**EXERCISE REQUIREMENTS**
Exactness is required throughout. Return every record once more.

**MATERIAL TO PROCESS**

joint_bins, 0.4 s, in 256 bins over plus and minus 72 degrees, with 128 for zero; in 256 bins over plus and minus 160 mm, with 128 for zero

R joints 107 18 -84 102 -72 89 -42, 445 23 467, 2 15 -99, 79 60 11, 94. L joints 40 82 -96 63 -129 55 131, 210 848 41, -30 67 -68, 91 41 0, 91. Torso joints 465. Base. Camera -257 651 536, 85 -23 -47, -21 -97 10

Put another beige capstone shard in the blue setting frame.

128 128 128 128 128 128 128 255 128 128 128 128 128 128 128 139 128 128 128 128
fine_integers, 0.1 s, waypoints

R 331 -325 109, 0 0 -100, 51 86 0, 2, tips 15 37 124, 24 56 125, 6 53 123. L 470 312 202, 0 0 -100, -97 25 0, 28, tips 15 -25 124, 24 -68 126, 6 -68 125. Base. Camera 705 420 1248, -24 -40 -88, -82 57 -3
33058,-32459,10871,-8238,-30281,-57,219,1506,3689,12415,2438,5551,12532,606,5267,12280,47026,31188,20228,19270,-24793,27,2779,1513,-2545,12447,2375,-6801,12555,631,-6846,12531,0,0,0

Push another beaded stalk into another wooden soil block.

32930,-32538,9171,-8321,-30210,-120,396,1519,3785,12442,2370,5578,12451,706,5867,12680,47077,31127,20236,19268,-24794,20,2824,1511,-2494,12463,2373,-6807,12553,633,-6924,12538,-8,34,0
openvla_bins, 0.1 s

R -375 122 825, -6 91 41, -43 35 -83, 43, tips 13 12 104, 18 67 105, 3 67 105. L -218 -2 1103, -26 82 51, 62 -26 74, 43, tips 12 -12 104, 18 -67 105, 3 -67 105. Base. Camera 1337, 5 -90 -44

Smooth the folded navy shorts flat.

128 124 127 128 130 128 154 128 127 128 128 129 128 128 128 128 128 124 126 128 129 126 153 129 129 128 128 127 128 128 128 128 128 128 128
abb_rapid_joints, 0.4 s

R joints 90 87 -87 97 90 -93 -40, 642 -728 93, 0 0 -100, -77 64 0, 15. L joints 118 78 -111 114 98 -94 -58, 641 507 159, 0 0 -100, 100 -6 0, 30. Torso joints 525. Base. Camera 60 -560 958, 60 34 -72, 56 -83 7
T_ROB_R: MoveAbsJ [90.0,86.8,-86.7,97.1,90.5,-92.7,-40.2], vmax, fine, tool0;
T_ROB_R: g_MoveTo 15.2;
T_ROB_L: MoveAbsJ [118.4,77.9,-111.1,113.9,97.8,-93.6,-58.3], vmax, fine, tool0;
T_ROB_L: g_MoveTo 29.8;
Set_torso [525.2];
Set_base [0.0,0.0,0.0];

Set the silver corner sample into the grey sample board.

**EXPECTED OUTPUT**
joint_bins, 0.4 s, in 256 bins over plus and minus 72 degrees, with 128 for zero; in 256 bins over plus and minus 160 mm, with 128 for zero

R joints 107 18 -84 102 -72 89 -42, 445 23 467, 2 15 -99, 79 60 11, 94. L joints 40 82 -96 63 -129 55 131, 210 848 41, -30 67 -68, 91 41 0, 91. Torso joints 465. Base. Camera -257 651 536, 85 -23 -47, -21 -97 10

Put another beige capstone shard in the blue setting frame.

128 128 128 128 128 128 128 255 128 128 128 128 128 128 128 139 128 128 128 128
fine_integers, 0.1 s, waypoints

R 331 -325 109, 0 0 -100, 51 86 0, 2, tips 15 37 124, 24 56 125, 6 53 123. L 470 312 202, 0 0 -100, -97 25 0, 28, tips 15 -25 124, 24 -68 126, 6 -68 125. Base. Camera 705 420 1248, -24 -40 -88, -82 57 -3
33058,-32459,10871,-8238,-30281,-57,219,1506,3689,12415,2438,5551,12532,606,5267,12280,47026,31188,20228,19270,-24793,27,2779,1513,-2545,12447,2375,-6801,12555,631,-6846,12531,0,0,0

Push another beaded stalk into another wooden soil block.

32930,-32538,9171,-8321,-30210,-120,396,1519,3785,12442,2370,5578,12451,706,5867,12680,47077,31127,20236,19268,-24794,20,2824,1511,-2494,12463,2373,-6807,12553,633,-6924,12538,-8,34,0
openvla_bins, 0.1 s

R -375 122 825, -6 91 41, -43 35 -83, 43, tips 13 12 104, 18 67 105, 3 67 105. L -218 -2 1103, -26 82 51, 62 -26 74, 43, tips 12 -12 104, 18 -67 105, 3 -67 105. Base. Camera 1337, 5 -90 -44

Smooth the folded navy shorts flat.

128 124 127 128 130 128 154 128 127 128 128 129 128 128 128 128 128 124 126 128 129 126 153 129 129 128 128 127 128 128 128 128 128 128 128
abb_rapid_joints, 0.4 s

R joints 90 87 -87 97 90 -93 -40, 642 -728 93, 0 0 -100, -77 64 0, 15. L joints 118 78 -111 114 98 -94 -58, 641 507 159, 0 0 -100, 100 -6 0, 30. Torso joints 525. Base. Camera 60 -560 958, 60 34 -72, 56 -83 7
T_ROB_R: MoveAbsJ [90.0,86.8,-86.7,97.1,90.5,-92.7,-40.2], vmax, fine, tool0;
T_ROB_R: g_MoveTo 15.2;
T_ROB_L: MoveAbsJ [118.4,77.9,-111.1,113.9,97.8,-93.6,-58.3], vmax, fine, tool0;
T_ROB_L: g_MoveTo 29.8;
Set_torso [525.2];
Set_base [0.0,0.0,0.0];

Set the silver corner sample into the grey sample board.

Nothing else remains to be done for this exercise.